The third house which I have mentioned above at Meads was occupied by a very quaint person, Mr. R. M. Caldecott, who was a vegetarian and fresh-air enthusiast; also a geologist and an author. Meads not being a sufficiently airy place for him, he bought several acres of land near Beachy Head whereon he built walls and had seats. His custom was to go up there and sit for hours and inhale the air of the Downs and sea. He was a very regular Churchgoer and rarely missed two attendances at the Parish Church every Sunday. His literary powers were concentrated in the Life of Baber, Emperor of Hindostan. I had a copy once. It was a singularly dull book and as I did not take the least interest in the great Baber I alienated the book for a few coppers, a step which I have regretted, now that I have become more conservative as to old documents. Mr. Caldecott left his geological specimens to the town and they were afterwards formed into what is called the " Caldecott Museum." He once gave a dinner party to two aunts of mine who came away more disappointed than surprised at the bill of fare. I think it was leg of mutton, currant buns and raw apples, their host limiting himself to the buns and apples.

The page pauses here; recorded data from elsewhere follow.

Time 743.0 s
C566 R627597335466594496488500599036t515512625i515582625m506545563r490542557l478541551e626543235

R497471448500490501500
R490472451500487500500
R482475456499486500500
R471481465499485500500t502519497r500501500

The house known as The Links was occupied in 1873 by a distinguished Indian General, Sir A. T. Wilde, K.C.B. He left East-Bourne in 1876 to become a Member of the Indian Council on the nomination of Lord Salisbury, then Secretary of State for India. His widow remains to this day one of our nearest neighbours and best friends at Norwood. The General's memory is perpetuated by the 57th Punjaub Infantry being known as " Wilde's Rifles."
That portion of Meads which bears the name of Holywell deserves a few words. A spring there on the side of the cliff long bore in local Guide-books the designation of " a chalybeate spring," but this was a myth. Nevertheless Augustus Hare enshrined it in his book on Sussex published not very long ago.